Now, life was all waiting. There was nothing else she could do, imprisoned by words on paper, a process playing out.
She was stuck in limboland while her fate was being decided. She wasn’t scared anymore, but she was tired.
Waiting is exhausting.
Maybe life was nothing but waiting. Hers had seemed to be.
Waiting for the first day of school. A driver’s license. A new job. A letter or an email to arrive. Approval.
Waiting for love.
Waiting for “go,” then running until “stop,” or until she collapsed, exhausted.
Maybe the problem was language. The French pass time. The English spend or kill it.
Yesterday, while waiting, she listened to an old man’s story about his youngest grandchild. His son and daughter-in-law had given up, stopped hoping for a miracle. Then, a pregnant young woman working in a dollar store had asked: “Do you know anyone who wants a baby?”

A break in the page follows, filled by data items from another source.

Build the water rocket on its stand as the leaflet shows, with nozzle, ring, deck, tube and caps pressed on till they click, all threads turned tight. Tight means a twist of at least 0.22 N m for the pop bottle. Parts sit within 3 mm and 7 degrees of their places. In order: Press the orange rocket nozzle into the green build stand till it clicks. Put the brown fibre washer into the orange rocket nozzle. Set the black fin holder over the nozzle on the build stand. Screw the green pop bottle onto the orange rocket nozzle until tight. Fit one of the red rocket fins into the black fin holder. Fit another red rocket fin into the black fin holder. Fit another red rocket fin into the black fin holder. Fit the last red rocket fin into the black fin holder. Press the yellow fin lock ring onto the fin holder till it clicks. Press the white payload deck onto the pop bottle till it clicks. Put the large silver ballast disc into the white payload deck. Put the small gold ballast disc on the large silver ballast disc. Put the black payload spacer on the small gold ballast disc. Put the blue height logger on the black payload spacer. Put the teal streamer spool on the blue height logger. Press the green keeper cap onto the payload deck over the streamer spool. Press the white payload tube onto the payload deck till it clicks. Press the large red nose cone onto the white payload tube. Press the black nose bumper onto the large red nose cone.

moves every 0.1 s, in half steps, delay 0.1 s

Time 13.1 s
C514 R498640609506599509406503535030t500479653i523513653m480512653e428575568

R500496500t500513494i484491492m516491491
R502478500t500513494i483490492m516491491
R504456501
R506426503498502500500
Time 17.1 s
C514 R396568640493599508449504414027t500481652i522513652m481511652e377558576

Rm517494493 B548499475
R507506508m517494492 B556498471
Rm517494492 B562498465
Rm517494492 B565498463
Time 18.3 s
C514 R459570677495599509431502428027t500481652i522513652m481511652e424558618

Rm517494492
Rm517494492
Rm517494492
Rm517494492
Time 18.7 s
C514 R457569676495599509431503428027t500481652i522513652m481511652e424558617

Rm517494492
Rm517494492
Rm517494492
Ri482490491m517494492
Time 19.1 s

Maybe the trick was to stop waiting.
There is so much I love about this story. It feels like poetry or a fable.
I think all writers can relate to “Maybe life was nothing but waiting.” Stop waiting and start doing?
Wonderful. My first attempt at this theme tried to get at this aspect of waiting. Your piece so perfectly says with elegance what I could not. Peace…
thought-provoking. “The French pass time. The English spend or kill it.” – in German, it’s “Zeit verbringen” – “to on-bring/carry time”.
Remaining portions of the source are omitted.